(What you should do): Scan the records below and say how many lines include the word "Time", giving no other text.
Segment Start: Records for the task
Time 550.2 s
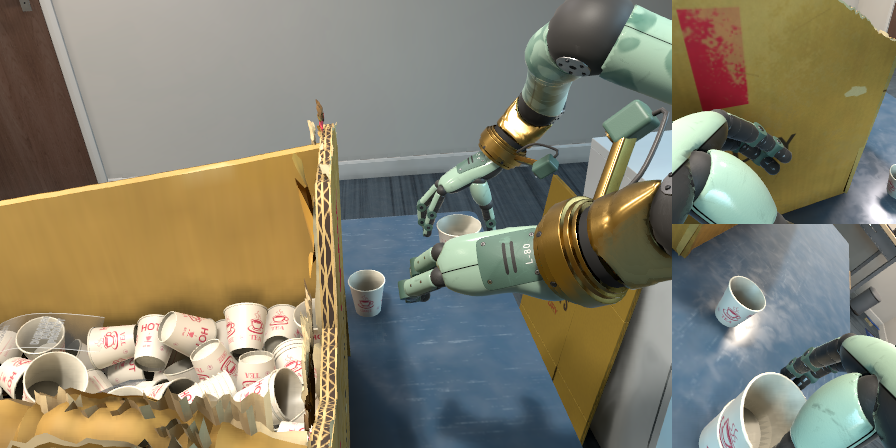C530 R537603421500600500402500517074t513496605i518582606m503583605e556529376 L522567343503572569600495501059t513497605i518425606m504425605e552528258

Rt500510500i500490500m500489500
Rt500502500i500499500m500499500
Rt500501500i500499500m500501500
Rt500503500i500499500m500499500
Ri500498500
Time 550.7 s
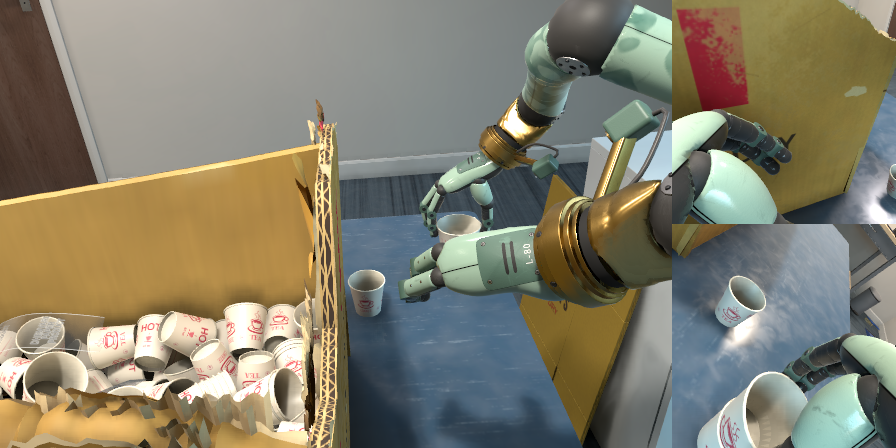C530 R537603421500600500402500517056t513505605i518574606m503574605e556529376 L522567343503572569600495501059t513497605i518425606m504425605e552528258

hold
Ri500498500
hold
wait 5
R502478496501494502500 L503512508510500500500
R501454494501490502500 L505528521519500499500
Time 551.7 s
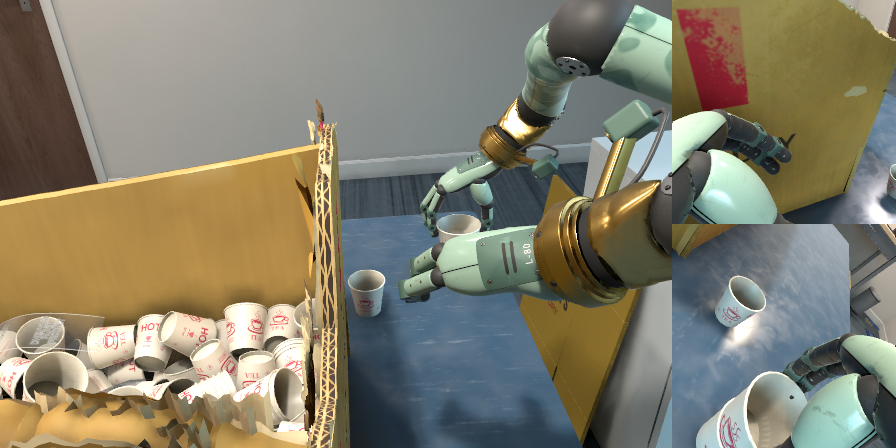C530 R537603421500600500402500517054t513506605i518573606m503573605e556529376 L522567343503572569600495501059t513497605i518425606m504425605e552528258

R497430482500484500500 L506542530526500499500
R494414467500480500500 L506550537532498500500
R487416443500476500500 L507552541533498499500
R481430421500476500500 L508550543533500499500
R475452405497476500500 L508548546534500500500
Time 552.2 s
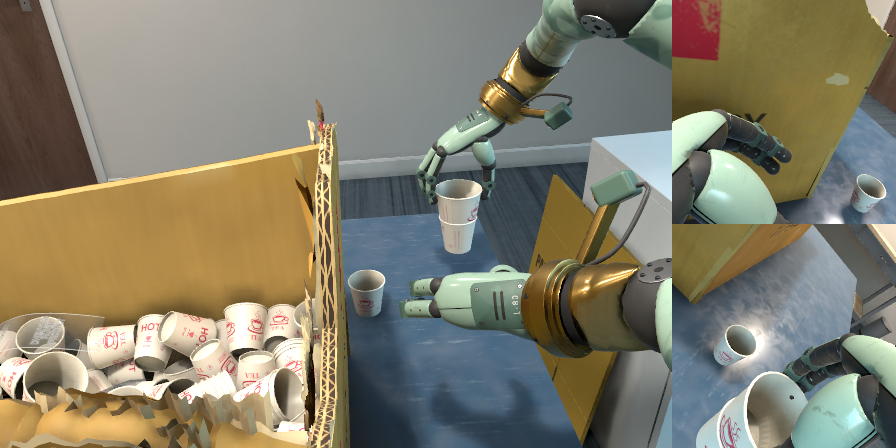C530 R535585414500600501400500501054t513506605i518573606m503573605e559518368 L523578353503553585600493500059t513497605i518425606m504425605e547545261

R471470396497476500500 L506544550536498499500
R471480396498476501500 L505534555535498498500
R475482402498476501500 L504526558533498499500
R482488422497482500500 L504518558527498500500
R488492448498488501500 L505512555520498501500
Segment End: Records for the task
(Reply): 4